Projet PASPANGA : consolider les acquis du 7è art au Burkina Faso

www.noocultures.info – Le collectif Génération Créative a présenté à la presse, le 12 mai 2022 à Ouagadougou, le projet « Paspanga » qu’il entend mettre en œuvre dans le secteur du cinéma et de l’audiovisuel. Financé par le Ministère français de l’Europe et des Affaires Etrangères, le projet ambitionne de contribuer à rendre viable l’industrie cinématographique burkinabè.

Tout un symbole. C’est au siège du Fespaco (festival panafricain du cinéma et de la télévision de Ouagadougou) que s’est tenue cette conférence de presse de présentation de ce nouveau projet porté par le Collectif Génération Créative avec l’expertise de Génération Films. En effet, le label « capitale africaine du cinéma » attribué au Burkina Faso est, en partie, tributaire de la tenue de cette biennale organisée depuis plus de 50 ans.

Et c’est justement pour renforcer ce statut et consolider les acquis de l’industrie cinématographique burkinabè que ledit projet est initié, à en croire Ousmane Boundaoné, le directeur exécutif du Collectif Génération Créative. Le projet « Paspanga » (renforcer la capacité en langue mooré) vise en effet à « contribuer à l’émergence d’une industrie cinématographique burkinabè viable en mettant en pratique un partenariat dynamique et opérationnel entre des structures des arts de la scène et du cinéma du Burkina Faso, de France et d’Afrique », explique-t-il.

Renforcement du Programme de formation aux métiers du cinéma, mise en pratique d’un dispositif d’incubation de projets de films et actions de suivi des bénéficiaires et des projets sont les composantes du projet, financé à hauteur de 610 000 Euro soit près de 400 millions FCFA, par le Fonds de solidarité pour les projets innovants (FSPI) du ministère français de l’Europe et des Affaires Etrangères.

Co-construction

D’une durée de 24 mois , « Paspanga » fait le pari d’intéresser l’ensemble des parties prenantes de l’industrie cinématographique burkinabè et se structure une plateforme de collaboration entre plusieurs entités. Ainsi, le projet prend en compte les étudiants régulièrement inscrits dans les écoles de formations, les anciens étudiants en début de carrière professionnelle, les aspirants aux métiers techniques et artistiques du cinéma et les jeunes producteurs de cinéma Burkinabé.
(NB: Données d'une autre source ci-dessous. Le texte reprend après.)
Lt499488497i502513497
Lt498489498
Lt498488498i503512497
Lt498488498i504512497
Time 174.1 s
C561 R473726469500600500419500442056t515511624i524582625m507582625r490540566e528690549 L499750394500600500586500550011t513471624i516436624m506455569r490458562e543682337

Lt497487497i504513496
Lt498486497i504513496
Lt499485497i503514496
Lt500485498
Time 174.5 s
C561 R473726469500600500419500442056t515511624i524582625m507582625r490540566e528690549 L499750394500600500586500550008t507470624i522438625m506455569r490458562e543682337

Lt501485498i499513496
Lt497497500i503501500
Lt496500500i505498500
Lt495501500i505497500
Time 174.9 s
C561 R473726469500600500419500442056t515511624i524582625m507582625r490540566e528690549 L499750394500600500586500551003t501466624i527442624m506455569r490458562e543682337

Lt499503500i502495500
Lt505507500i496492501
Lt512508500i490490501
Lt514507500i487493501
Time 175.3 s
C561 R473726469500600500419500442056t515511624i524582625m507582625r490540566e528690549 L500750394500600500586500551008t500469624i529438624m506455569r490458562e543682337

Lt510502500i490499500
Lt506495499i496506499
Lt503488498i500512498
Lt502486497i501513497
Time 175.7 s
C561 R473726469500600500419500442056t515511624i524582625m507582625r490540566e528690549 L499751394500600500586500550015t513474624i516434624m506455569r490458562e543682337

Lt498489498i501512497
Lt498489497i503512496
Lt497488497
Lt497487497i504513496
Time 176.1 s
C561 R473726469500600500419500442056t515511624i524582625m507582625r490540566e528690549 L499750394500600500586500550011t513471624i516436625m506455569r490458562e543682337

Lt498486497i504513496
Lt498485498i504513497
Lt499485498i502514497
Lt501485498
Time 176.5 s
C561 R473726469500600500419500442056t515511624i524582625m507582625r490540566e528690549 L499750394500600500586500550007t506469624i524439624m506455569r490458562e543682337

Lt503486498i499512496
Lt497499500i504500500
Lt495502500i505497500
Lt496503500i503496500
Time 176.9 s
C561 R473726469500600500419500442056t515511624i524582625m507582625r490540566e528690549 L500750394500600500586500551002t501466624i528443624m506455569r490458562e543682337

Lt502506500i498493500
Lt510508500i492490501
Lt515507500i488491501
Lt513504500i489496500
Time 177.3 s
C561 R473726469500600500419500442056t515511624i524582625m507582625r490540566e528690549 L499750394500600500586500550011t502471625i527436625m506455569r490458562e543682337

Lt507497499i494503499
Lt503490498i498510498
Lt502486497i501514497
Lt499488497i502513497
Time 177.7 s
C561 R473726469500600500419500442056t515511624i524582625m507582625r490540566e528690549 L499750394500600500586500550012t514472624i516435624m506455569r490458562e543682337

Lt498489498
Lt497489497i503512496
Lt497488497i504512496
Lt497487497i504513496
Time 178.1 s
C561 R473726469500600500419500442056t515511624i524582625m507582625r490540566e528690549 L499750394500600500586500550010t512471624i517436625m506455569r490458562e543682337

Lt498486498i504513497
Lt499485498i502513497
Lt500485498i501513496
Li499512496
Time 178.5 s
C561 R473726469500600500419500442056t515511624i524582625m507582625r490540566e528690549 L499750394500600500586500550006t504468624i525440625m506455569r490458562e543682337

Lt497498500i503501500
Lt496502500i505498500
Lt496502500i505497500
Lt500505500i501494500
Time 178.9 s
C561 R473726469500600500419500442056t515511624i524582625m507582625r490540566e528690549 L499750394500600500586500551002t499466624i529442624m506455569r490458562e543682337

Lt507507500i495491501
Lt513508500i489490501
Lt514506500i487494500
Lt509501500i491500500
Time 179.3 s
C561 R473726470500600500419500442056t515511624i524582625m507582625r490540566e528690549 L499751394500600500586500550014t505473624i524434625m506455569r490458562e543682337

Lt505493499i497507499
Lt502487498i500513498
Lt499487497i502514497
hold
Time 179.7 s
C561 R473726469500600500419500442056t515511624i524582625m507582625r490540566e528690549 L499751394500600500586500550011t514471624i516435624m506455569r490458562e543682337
Un aspect qu’ont relevé Frédérick Kaboré, Directeur général de l’Institut supérieur de l’image et du son/Studio-école (ISIS-SE) et  Pierre Muller, Directeur délégué de l’Institut français de Ouagadougou. Pour ce dernier, « le partenariat que l’on envisage, c’est véritablement une co-construction d’un projet. » Et d’ajouter que ce projet constitue une belle occasion de «travailler avec l’ensemble des partenaires locaux, à les mettre en réseaux avec des structures présentes en Afrique, avec des structures françaises, européennes pour faire en sorte que le cinéma burkinabè rayonne mieux »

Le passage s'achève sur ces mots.